Women_holding_parts_of_the_first_four_Army_computers.jpg

The Earth was once considered to be the center of the universe. We now know it isn’t the center of anything besides, perhaps, the activity of our species. And who knows how long that will last.

The world we live in is increasingly drifting from what was once considered “the real”; man’s powers over his/her surroundings, or at least their appearance, have never been stronger. I’m a fairly poor individual and yet I still have, with a little elbow grease, access to high fidelity copies of nearly any sound or video recording ever commercially released and millions of others besides. For anyone who isn’t in my immediate physical environment, by clicking a couple buttons, I can effectively erase their existence. I don’t work in an office but for those who do, while there’s the physical office, most aspects of their actual work space, the computer, can be customized to their whims. Part of what the employer is actually buying for the price of your wages is your option to ignore their communications on your mobile device.
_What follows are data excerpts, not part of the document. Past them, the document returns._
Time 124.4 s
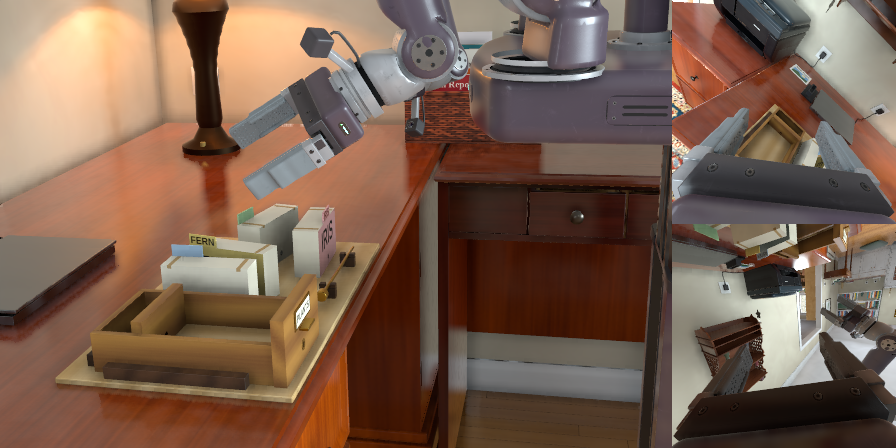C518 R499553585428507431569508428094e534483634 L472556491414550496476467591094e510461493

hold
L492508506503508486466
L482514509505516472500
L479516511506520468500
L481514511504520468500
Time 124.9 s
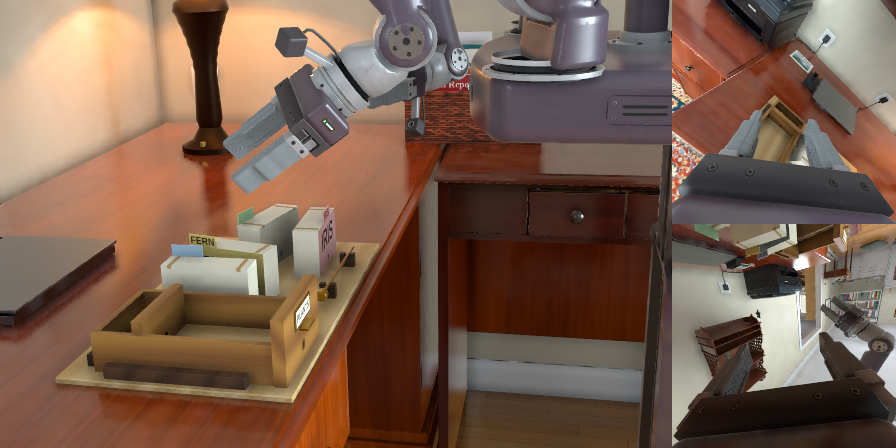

The robot/android, which was so often a metaphor for the fear of a slave or servant uprising in fiction (David Harvey discusses this in his chapter on Blade Runner in The Condition of Postmodernity), while still a slave or servant, is rapidly losing its metaphorical distance. There will soon be sex dolls that can convincingly imitate both men and women. The reason your Uber and Lyft rides are currently so cheap is because both companies are betting their current labor forces are simply a necessary inconvenience until they can roll out fleets of self-driving cars that only require the wages of their upkeep and maintenance. Amazon is already utilizing almost front-to-back automation to offer free two day shipping with their Prime service and offering cheap voice recognition technology for the home that dwarfs what was possible in the most advanced and exclusive settings only ten years ago. From a Guardian article on the Amazon “smart” speaker Alexa:

One of the top Echo reviews on Amazon calls the machine “the perfect spouse” and features a picture of the reviewer, who identifies as E M. Foner, in bed with the device.

“If I knew relationships were this easy, I would have married thirty years ago, but now that I have Alexa, there’s no need,” Foner writes. “This morning, I asked my love to order me a replacement water filter for the faucet.”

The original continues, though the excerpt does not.